Erotisme & Pornographie
Dia 5
Nous sommes des animaux, pas des bêtes. C’est ce que la
sexualité ne cesse de nous rappeler qui la rend si dérangeante, si
troublante, si choquante, si plaisante. Elle est le vrai pêché originel,
qui n’est pas un pêché mais une pulsion, jointe à la peur qu’elle
suscite en nous, comme une honte de n’être qu’un animal, de n’être
que ce corps sexué, qui est en moi. L’esprit commence là peut être,
dans la pudeur, dans la gêne, dans l’interdit (spécialement la
prohibition de l’inceste) qui mettent la sexualité à distance – par
l’habillement, par l’éducation, par le mariage – et ne la rendent que
plus désirable, que plus attirante, que plus fascinante. Le mot grec
phallos se dit en latin fascinus et nous savons tous que l’adjectif
fascinant, en français, vaut tout autant pour le sexe des femmes.
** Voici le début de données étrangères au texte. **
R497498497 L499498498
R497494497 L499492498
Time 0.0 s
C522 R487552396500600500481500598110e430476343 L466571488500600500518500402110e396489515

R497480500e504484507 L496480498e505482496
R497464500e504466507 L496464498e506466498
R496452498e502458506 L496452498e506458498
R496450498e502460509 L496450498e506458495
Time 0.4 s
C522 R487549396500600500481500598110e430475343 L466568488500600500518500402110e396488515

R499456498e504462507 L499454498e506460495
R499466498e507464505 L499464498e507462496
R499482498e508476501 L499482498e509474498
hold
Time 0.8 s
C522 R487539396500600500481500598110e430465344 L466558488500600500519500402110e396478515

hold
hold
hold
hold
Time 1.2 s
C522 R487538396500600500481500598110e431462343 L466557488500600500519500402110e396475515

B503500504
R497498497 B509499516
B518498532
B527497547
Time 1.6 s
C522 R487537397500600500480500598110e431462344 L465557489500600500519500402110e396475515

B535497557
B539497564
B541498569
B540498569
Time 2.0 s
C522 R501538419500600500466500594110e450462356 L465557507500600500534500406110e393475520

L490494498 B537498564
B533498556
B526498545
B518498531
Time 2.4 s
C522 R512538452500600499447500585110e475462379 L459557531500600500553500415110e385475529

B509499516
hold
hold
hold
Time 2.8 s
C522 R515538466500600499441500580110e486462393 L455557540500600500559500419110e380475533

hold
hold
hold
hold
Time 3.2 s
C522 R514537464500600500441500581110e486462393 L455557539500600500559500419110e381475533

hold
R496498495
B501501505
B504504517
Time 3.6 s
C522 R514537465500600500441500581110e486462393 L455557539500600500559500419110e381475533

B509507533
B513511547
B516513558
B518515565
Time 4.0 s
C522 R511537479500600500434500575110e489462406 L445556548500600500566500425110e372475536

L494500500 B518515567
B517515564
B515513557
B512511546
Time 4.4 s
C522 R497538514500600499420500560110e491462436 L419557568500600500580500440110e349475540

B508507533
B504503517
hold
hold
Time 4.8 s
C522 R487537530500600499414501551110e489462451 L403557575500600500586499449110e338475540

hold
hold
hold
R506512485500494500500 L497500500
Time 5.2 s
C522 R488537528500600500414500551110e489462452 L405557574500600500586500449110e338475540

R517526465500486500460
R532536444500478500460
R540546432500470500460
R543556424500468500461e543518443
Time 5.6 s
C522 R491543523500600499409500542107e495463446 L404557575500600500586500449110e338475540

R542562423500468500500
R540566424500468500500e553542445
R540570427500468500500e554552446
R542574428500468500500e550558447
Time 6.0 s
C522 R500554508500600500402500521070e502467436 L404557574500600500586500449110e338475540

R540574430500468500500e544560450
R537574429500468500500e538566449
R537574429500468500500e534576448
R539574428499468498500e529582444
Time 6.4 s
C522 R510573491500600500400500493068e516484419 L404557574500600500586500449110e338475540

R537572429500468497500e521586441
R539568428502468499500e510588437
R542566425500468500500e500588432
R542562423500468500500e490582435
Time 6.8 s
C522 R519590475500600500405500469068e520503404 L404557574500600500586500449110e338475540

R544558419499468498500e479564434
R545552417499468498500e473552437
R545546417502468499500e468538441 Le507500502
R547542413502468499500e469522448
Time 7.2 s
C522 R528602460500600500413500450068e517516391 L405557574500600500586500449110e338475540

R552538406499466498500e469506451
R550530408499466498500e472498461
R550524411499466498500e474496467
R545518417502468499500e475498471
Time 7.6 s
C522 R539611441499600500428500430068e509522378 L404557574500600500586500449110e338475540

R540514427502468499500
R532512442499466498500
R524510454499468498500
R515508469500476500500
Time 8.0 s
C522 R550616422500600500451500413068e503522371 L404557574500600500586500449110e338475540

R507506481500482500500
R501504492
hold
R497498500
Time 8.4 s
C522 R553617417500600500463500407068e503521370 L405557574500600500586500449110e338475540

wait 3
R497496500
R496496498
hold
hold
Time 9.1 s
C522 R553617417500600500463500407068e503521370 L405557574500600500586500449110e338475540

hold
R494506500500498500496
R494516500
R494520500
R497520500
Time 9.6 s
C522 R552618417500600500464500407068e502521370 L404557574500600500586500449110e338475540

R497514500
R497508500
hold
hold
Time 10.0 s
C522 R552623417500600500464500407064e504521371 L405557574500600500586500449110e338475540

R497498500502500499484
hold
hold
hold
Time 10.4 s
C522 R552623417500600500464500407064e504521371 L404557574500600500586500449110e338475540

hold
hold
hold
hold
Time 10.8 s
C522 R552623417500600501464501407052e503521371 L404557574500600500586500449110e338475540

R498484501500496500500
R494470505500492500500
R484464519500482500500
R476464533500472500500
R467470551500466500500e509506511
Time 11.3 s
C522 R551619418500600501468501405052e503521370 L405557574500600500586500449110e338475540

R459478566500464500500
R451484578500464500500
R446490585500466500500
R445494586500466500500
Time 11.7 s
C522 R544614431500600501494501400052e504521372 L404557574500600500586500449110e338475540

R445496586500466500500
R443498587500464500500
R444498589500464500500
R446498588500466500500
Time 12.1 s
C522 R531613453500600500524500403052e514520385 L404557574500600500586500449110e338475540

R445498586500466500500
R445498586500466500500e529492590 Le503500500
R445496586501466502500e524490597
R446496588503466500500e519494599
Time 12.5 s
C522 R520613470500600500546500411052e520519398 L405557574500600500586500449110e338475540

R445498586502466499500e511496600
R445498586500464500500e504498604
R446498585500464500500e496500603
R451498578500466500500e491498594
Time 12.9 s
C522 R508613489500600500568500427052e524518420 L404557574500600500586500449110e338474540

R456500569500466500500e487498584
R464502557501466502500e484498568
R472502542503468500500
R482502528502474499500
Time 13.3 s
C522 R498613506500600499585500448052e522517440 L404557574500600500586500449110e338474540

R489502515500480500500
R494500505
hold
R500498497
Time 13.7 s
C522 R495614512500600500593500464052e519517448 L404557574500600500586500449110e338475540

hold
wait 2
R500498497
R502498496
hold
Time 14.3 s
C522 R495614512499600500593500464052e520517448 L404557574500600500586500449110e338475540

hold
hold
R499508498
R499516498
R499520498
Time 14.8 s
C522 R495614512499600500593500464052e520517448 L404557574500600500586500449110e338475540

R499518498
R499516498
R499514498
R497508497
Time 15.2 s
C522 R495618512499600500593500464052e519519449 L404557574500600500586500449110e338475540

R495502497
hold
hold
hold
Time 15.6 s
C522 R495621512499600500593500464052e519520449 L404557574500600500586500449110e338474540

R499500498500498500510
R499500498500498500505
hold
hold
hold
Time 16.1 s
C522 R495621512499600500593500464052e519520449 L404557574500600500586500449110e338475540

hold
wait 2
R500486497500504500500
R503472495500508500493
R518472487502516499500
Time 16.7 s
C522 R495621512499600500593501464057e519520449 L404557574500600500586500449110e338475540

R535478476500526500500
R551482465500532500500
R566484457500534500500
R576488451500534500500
Le
désir fascine : il est fasciné par son objet, fascinant pour le sujet.
Dia 6
Comment l’aborder sans effroi et sans honte (pudor, en
latin) ? Tout se passe comme si le sexe était obscène par nature, ou
plutôt comme s’il était dans la nature, malgré son extrême banalité, ce
que la culture ne peut jamais tout à fait accepter, assimiler, réduire,
comme le trou noir du désir ou de la vie. Les deux mots Obscène et
obscur ont la même origine étymologique. Ce qu’on doit cacher,
l’obscène, doit rester quelque chose de ténébreux, obscur, même
lorsqu’on le dévoile, et menaçant (obscenus en latin signifie de
mauvais augure) même lorsqu’on essaie de l’apprivoiser. Le plus
étonnant d’ailleurs, c’est que malgré le dévoilement massif du sexe
dans la pornographie, le secret demeure presque inentamé et résiste à
toute exhibition qui peut en être faite, comme s’il y avait dans la
sexualité quelque chose qu’on ne peut tout à fait dévoiler, fût-ce en le
montrant, ni dire, fût-ce en en parlant pendant des heures : nul ne sait
ce que ressentent les comédiens, quel est leur plaisir, quelles sont les
émotions et l’éroticité ressenties. Encore moins les comédiennes… Et
notre vie privée le confirme : nul ne sait comment ses meilleurs amis
font l’amour, ni l’émotion ou le plaisir qu’ils y trouvent, ni l’audace et
la pudeur qu’ils y mettent. C’est vrai aussi de l’amour physique :
« l’énorme secret » résiste même aux amants les plus libres.